Magic Office Kingdom

I’ve been working long hours lately. For the first time in my life I’ve been given a leadership role at my work, and a pretty large one at that. It changes things. Namely, you realize how much your boss actually does. Second, you start to resent yourself for being the mouthy little twat that you’ve been all these years. But last, you have to stay positive and upbeat despite how much you want to join all your coworkers in group-bitch. You can’t do that anymore.

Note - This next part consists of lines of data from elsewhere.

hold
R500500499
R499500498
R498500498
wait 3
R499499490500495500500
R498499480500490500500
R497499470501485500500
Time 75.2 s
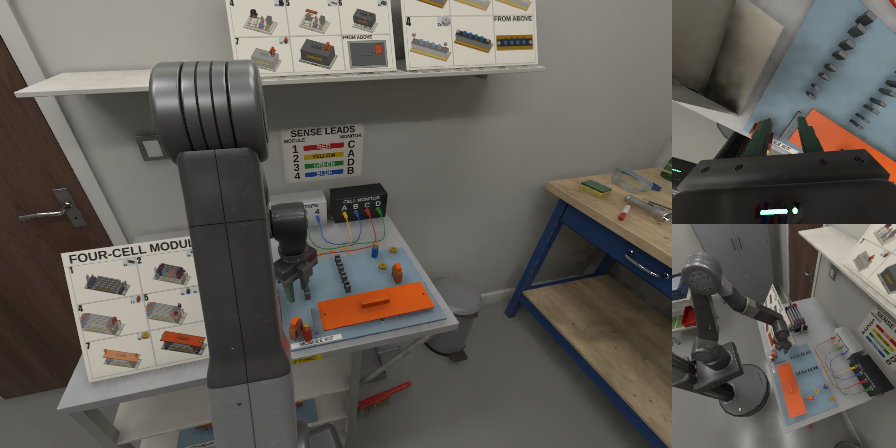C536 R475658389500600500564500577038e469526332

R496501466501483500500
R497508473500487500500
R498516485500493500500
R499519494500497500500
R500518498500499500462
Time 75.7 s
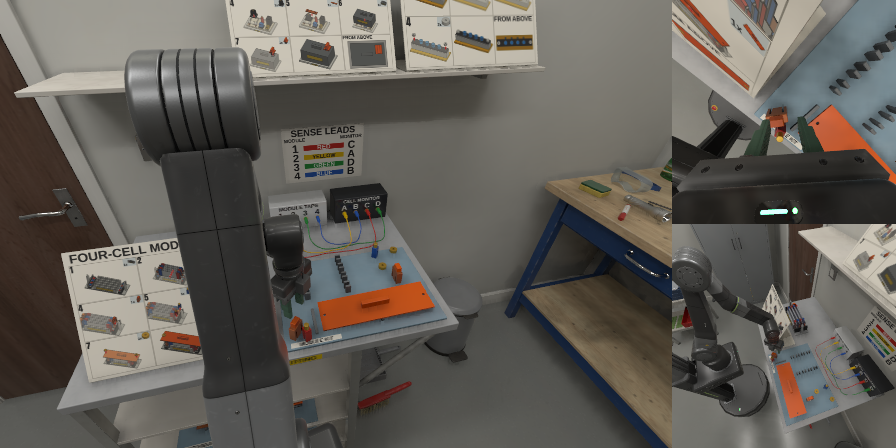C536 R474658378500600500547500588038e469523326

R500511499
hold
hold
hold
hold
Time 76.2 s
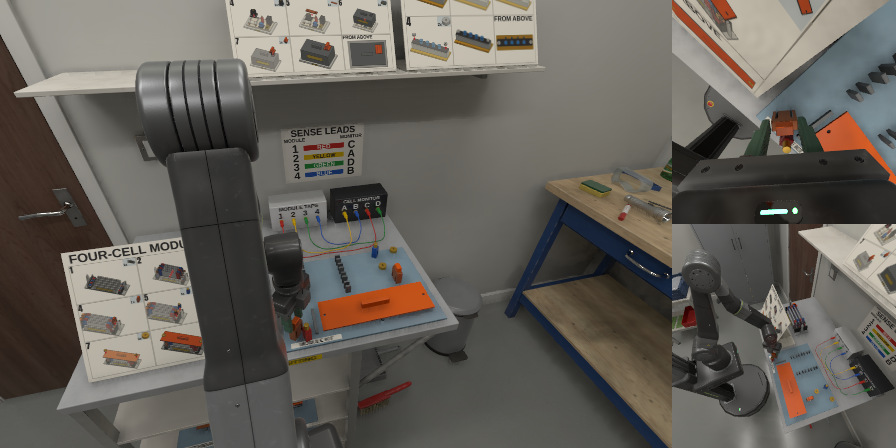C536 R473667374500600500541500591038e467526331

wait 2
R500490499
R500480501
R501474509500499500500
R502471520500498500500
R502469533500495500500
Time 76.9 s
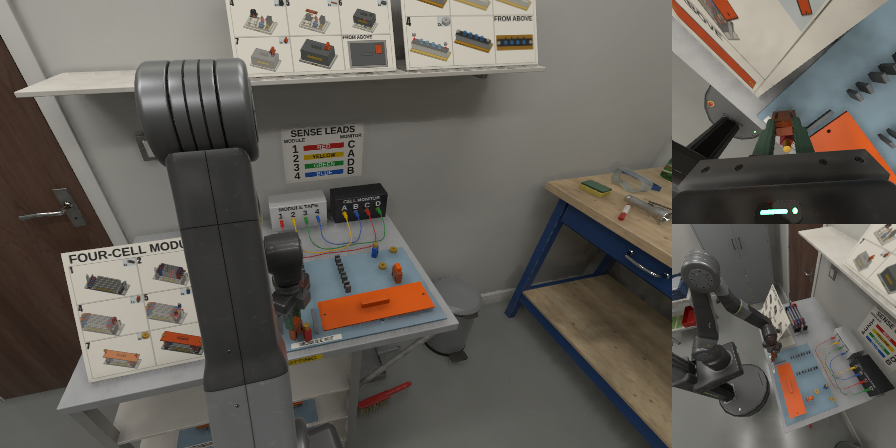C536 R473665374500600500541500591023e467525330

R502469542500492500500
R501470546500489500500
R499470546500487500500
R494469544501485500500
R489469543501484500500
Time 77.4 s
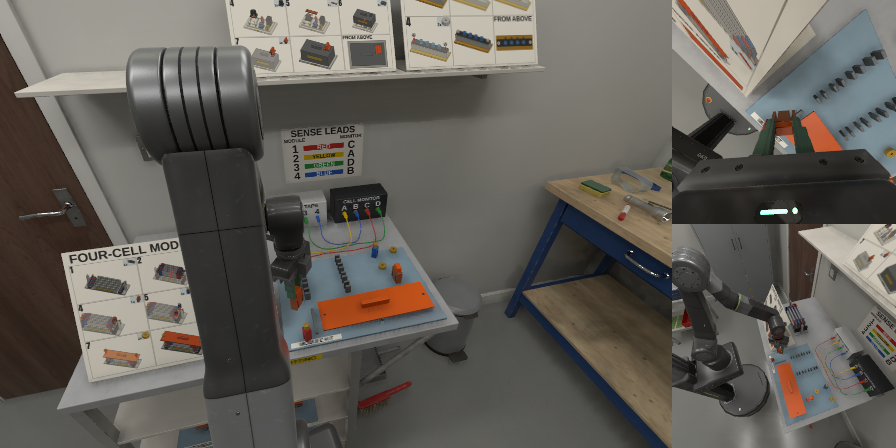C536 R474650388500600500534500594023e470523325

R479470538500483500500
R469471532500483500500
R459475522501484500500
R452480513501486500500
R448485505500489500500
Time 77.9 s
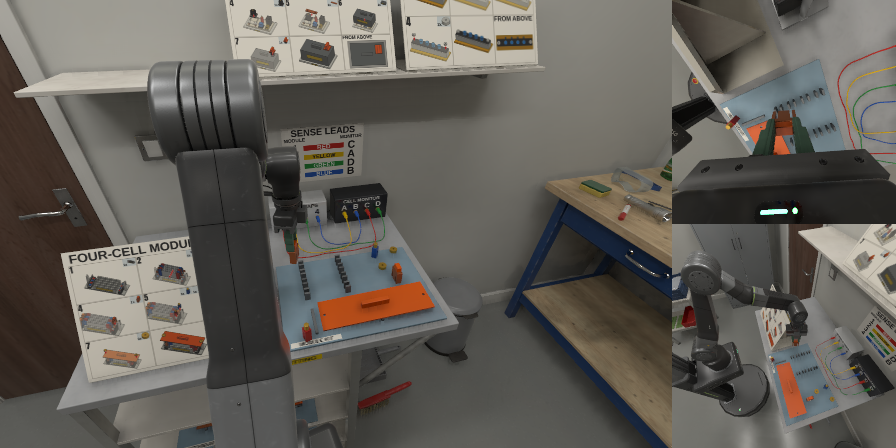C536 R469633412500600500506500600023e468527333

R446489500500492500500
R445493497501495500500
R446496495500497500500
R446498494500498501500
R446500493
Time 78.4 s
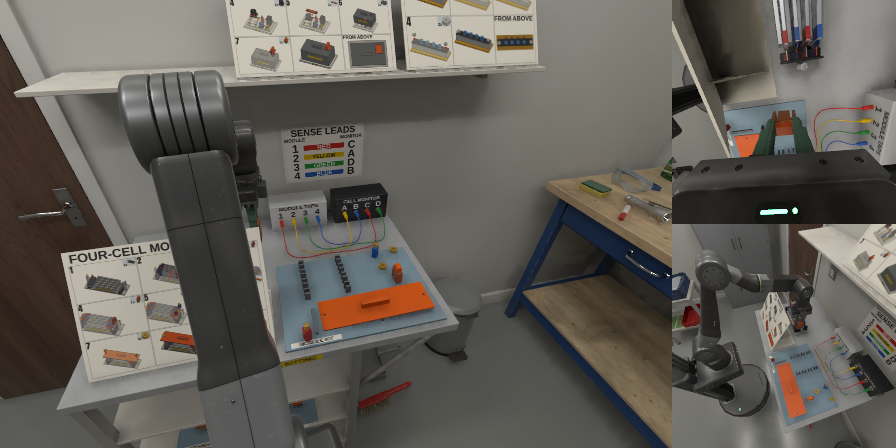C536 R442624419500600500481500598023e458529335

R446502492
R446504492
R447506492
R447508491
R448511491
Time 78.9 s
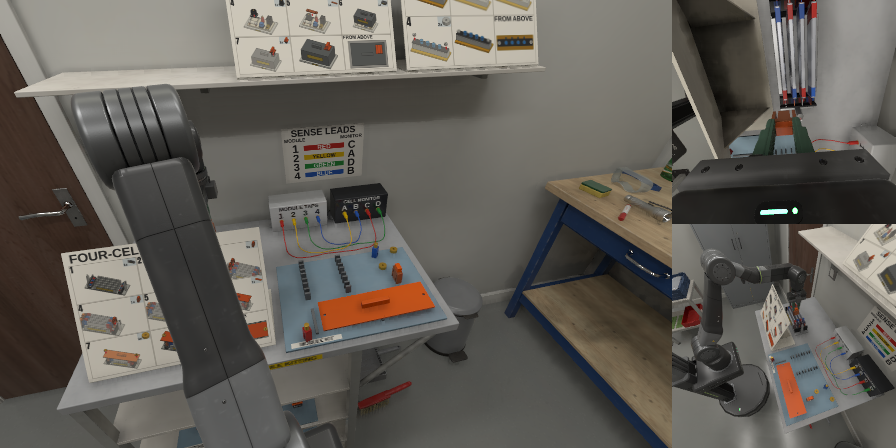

As  I’ve been transitioning into this role I’ve also been given the task of having four new employees slid under my supervision to be trained and caught up with the rest of the pack. This involves constant interaction; they can’t leave your side as they essentially shadow you in your day-to-day. This is exhausting, especially when taking on your boss’s work and still trying to complete your own. But what is really exhausting is answering questions whose answers are pointless. “Why did you start doing things way?” they ask, and you either can’t remember, it doesn’t matter, or your mouth is too tired to form words.

What I’ve taken to in answering their questions is creating back-stories for our department in all its various processes and roles. Not just farcical, but pure fantasy.  So for example, when I’m asked “Why did you guys implement automation?” Instead of answering that it’s easier and we get to work less, I simply respond with a story from days of yore involving a tyrannical dragon and a brave cobbler whose was rewarded with magic which he used to data-process our reports, next question.

My favorite yarns involve ex-coworkers with whom I had quarrels. Over near the fax machine there once sat an ugly old witch who would use her magic to cast spells upon a troll who once lived in a cave where our project coordinator’s office now is. “She turned him into a beastly monster who would come harass me regularly when I was new.” And they will look at me, these new hires, their eyes as wide as saucers. “And then what happened?” They ask. And I explain that when the two kingdoms merged the Elf Lords drew up a magical list upon which all the names of all of the creatures of the office were drawn. And from that list they made another list. And that list was given to H.R. and those people were banished during a great layoff but were given pensions which they did not deserve in my opinion.

Face it, people. You wish you worked with me.

Uliag, son of Elrond! Keeper of the Great Flame and Head of Product Management!